One thing our T told me in the beginning is I was going to have to start making things uncomfortable for my H. It was difficult and I hated doing it (he didn't like me much when I did, either) but in the end, it was the right thing. I wouldn't let him sit on the couch and growl at me. I wouldn't be quiet when he was grumpy. I did that for too long and it didn't help! I had to make a stand and recently, he thanked me for it (I almost fell over!)

First things first, come to terms. This isn't going away. He isn't going to revert back to your high school sweetheart completely. Things changed and he can't be that man anymore, but it doesn't mean it isn't still a GOOD man. PTSD has no cure, it can only be managed. It will run your life if you let it. I suggest soaking up as much information and knowledge as you can. My armor is this forum and what I've learned here. I hope it is as useful to you as I have found it.
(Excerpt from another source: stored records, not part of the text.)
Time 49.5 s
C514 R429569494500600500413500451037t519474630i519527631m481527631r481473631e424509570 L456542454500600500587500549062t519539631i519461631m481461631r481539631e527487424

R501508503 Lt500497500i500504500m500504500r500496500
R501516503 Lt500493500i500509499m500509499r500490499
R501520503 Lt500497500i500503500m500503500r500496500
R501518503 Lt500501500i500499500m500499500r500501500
Take care of yourself. You are important.
 
Thank you Proud Wife 99... you actually had me in tears! I have definitely made things easy for him.. he does no houshold chores, inside or outside, he does minimal things for our kids, I take care of our finances and everything you could think of. All he has to do is go to work... thats it, and he has trouble with that. I know he wont be the man I knew from school (we never dated, just good friends) but I would like him to be a well man. What are somethings I can start with to stop enabling him? At this point I do everything because I know he wont and it has to be done.
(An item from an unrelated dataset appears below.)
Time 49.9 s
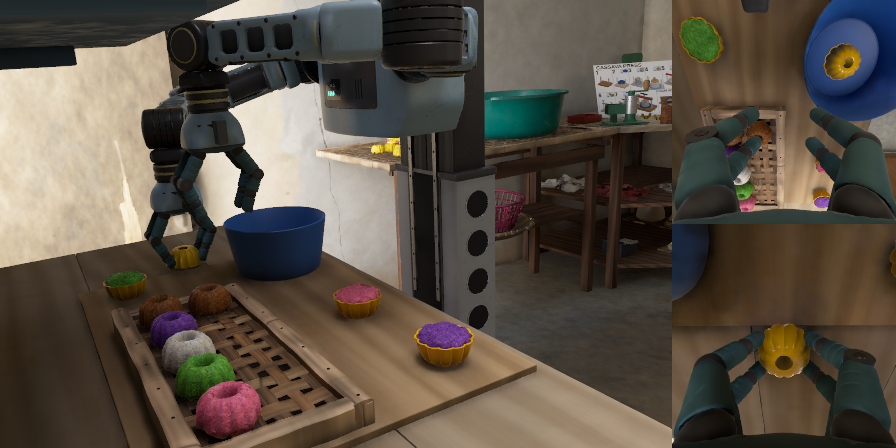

Today for the first time I told him I couldnt watch him doing nothing for his recovery. He had to start taking meds they recommended and seeking therapy.
 
You started right where you should have - you CANNOT do a darn thing for him until he is ready to do something for himself. He must start therapy, as if he does not you are both, as sisu put it, fighting a losing battle.

I'm not suggesting that you simply stop doing all of the things you do, as we can't just stop paying bills and doing housework. That is where it was difficult, because things HAD to be done whether he was going to be a party to them or not. I am suggesting that he doesn't get to sit on the coach and watch TV as you vacuum under his feet and fetch him water and food. You are not a servant. You are a human and in the very least deserve respect. You must demand it, as PTSD can often keep us from freely giving it.

Begin to set boundaries where you can and challenge him to seek treatment/get on his recommended medication. Do not make empty threats and most of all, follow through.

Come here and vent and cry and let us have it. We've all been there. Lean on us here when you've had it. Seek comfort WHEREVER you can find it. Love yourself. Those are important things.